畢竟沒有人會平白無故幫助他們,而且這種幫助還不是隨手一把的那種,要付出的代價可想而知。
很快啟真禪師就告訴梁羽他們所需要付出的代價。
只是這時候他一邊說還在地面上繪製了一個簡易的草圖。
這時指著正中心偏上的一個點解釋道,那便是皇城,而皇城一直向上約摸有一個手掌的距離,被啟真禪師劃了一條橫線。

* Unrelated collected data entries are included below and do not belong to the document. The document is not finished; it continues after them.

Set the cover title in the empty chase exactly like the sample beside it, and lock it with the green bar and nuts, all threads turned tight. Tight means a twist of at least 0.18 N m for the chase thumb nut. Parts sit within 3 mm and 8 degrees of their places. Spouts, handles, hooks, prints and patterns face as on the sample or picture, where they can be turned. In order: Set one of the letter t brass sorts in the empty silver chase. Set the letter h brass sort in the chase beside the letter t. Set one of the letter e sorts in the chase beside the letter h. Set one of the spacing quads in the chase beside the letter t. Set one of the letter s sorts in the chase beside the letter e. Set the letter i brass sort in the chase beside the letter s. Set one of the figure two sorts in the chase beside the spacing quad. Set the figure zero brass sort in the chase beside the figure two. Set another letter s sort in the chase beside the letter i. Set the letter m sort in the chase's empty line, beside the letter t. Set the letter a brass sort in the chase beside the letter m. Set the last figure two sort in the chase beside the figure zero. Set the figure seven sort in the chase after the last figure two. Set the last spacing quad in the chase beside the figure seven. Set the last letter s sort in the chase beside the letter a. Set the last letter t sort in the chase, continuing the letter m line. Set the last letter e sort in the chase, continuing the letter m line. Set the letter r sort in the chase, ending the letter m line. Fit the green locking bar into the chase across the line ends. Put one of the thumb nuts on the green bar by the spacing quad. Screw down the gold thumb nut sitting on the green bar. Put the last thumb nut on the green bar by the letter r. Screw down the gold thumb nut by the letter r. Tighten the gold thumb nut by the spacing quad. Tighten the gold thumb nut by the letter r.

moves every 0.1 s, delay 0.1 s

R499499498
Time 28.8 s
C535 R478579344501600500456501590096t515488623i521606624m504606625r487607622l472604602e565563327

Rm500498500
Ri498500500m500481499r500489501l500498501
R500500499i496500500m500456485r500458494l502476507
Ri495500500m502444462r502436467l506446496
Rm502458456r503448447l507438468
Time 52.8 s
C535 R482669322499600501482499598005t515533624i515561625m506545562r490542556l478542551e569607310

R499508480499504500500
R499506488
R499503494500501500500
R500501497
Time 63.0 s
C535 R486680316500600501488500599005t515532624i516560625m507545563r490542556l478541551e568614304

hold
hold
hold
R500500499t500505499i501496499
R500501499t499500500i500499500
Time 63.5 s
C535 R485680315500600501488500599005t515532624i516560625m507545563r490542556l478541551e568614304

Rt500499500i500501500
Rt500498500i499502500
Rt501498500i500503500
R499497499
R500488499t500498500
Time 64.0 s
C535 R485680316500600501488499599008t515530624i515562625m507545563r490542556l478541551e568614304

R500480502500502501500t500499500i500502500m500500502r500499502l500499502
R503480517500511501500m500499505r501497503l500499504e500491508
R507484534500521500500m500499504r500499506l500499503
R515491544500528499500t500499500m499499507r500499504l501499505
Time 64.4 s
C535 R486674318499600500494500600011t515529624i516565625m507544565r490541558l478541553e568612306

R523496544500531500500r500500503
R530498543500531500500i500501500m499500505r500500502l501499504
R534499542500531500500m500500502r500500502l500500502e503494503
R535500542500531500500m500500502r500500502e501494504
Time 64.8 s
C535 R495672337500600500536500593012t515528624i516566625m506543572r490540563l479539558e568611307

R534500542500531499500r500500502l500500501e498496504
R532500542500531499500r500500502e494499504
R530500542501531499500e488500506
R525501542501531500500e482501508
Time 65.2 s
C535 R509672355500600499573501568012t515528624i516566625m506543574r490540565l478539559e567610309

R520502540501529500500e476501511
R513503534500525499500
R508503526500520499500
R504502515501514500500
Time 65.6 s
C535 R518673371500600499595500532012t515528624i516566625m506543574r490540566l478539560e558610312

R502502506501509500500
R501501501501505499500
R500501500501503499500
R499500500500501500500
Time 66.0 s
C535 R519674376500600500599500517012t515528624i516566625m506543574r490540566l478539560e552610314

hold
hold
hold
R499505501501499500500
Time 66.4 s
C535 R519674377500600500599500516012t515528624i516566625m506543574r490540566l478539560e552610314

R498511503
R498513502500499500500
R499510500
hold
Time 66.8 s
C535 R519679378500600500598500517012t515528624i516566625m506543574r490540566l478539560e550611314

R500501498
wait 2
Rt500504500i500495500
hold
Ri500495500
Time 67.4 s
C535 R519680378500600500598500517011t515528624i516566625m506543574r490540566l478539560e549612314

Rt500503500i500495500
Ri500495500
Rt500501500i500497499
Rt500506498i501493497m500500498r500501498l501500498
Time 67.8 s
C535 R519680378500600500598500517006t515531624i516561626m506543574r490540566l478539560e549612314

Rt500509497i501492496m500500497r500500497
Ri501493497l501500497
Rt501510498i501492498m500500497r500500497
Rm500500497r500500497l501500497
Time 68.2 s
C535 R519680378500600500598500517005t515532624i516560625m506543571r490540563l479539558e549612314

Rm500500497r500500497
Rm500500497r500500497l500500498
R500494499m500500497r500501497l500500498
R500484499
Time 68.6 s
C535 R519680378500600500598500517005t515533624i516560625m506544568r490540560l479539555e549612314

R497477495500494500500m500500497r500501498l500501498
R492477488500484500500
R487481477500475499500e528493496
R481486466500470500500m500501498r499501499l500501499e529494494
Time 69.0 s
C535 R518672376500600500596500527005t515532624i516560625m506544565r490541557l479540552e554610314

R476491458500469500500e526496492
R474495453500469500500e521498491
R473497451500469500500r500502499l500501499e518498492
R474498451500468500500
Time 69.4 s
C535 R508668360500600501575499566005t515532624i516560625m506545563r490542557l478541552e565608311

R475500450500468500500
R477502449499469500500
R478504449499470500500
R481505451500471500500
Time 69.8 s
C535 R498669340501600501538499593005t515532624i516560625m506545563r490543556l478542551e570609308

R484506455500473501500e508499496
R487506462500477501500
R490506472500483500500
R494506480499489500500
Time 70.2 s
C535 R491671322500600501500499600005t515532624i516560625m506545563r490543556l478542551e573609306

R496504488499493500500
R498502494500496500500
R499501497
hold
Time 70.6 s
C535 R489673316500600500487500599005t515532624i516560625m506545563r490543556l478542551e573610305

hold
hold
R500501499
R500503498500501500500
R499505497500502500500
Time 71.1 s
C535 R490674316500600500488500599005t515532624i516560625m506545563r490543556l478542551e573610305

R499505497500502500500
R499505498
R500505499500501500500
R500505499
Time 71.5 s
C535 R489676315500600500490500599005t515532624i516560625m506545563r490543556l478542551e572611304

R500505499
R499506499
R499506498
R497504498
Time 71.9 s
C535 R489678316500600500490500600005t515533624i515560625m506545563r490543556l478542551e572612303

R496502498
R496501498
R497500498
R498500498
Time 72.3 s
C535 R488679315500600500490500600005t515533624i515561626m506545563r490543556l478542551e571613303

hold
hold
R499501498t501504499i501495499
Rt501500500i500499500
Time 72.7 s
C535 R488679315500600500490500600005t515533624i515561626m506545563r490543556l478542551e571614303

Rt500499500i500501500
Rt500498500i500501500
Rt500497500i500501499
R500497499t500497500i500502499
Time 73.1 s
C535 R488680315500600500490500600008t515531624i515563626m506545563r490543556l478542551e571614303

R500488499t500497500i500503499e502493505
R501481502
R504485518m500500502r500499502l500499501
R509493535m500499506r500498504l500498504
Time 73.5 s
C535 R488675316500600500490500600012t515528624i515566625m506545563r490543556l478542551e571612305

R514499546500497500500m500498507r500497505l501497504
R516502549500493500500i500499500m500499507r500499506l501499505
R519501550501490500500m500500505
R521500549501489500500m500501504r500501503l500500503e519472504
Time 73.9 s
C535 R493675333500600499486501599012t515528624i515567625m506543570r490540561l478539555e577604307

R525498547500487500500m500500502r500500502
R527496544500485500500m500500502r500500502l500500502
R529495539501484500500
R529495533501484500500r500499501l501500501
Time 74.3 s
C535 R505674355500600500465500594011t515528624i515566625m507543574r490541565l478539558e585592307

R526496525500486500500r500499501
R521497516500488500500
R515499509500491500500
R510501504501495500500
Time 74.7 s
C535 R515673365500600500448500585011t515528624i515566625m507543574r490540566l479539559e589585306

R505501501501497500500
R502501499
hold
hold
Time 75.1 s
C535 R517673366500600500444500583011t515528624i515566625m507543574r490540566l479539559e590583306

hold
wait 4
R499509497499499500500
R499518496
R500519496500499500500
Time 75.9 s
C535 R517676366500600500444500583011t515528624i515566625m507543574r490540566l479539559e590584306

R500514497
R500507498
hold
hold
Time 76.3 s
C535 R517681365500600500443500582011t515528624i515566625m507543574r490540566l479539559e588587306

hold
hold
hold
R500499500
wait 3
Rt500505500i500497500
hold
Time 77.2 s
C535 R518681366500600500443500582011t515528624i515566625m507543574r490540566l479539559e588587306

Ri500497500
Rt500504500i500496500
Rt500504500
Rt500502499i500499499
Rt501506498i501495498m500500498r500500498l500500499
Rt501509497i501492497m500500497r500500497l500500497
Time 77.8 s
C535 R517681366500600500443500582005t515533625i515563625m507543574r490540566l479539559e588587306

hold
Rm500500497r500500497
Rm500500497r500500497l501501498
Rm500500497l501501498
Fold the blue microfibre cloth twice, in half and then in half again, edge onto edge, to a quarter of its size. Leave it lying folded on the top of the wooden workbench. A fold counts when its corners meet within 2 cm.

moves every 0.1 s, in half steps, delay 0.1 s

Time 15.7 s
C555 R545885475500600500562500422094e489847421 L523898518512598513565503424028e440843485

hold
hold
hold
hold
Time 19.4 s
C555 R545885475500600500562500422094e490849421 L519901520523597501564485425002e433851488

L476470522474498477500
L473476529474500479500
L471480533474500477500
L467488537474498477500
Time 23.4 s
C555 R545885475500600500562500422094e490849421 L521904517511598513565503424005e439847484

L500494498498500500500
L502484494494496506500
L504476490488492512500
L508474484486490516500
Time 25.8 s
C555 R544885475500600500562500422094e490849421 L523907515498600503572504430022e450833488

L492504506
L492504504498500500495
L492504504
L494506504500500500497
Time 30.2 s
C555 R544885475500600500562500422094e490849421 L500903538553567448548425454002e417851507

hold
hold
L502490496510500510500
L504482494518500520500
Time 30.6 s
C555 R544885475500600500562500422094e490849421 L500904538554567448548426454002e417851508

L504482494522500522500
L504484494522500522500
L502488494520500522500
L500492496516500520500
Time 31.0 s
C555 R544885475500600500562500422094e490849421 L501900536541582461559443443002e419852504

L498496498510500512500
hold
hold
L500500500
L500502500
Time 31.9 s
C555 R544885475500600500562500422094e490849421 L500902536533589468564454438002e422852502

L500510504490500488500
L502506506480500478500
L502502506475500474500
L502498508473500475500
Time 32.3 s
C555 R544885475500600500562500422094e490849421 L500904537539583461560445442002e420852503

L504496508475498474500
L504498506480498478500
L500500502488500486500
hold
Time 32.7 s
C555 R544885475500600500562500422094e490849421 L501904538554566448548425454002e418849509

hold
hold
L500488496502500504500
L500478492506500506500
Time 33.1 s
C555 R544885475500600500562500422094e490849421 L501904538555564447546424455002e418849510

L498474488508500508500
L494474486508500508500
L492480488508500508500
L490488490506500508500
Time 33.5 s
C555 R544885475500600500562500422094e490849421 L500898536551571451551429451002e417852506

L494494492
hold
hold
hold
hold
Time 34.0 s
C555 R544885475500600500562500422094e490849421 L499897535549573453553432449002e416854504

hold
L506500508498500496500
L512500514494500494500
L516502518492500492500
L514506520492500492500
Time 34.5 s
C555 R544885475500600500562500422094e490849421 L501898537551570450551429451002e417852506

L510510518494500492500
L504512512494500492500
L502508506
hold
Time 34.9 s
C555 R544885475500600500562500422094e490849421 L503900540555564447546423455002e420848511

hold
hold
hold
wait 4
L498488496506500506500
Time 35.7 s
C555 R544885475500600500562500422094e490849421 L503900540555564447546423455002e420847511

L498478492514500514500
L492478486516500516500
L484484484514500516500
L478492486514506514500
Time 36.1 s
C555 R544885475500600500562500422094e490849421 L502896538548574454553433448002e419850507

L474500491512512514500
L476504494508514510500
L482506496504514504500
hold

這條橫線便代表著禁虛的分界線,往上的其他地方都屬於禁虛,而這一大片禁虛便是他們需要的報酬。
同時啟真禪師還反問梁羽,正常來說邊界外的地底怪物已經足夠危險了,而那些外來者居然深入更加危險的禁虛,到底是為了什麼。
只是梁羽不清楚,其中緣由,也沒有回答,示意啟真禪師繼續說下去。
後面其實也沒有什麼可以說的,十年的時間,外來者兌現了前面兩個承諾,並且不斷派人來完成第三個承諾。
而皇室的人也按照之前的約定,將禁虛給了對方。
說到這裡,啟真禪師也是露出和梁羽一樣的表情。
到現在他也不知道,為什麼外來者要禁虛,需要皇室的給予,按照他們的能力要不然完全可以自己打下來。
同樣梁羽也是這麼認為的,但是他比啟真禪師想的更多,或許是進入禁虛裡,他們需要獲得皇室得某樣東西,就好像電影上演的一樣。
進去某個特定的地方需要得到權柄,這種事情雖然扯淡,但是並不是沒有可能,藝術源於生活,或許以前就是這樣的。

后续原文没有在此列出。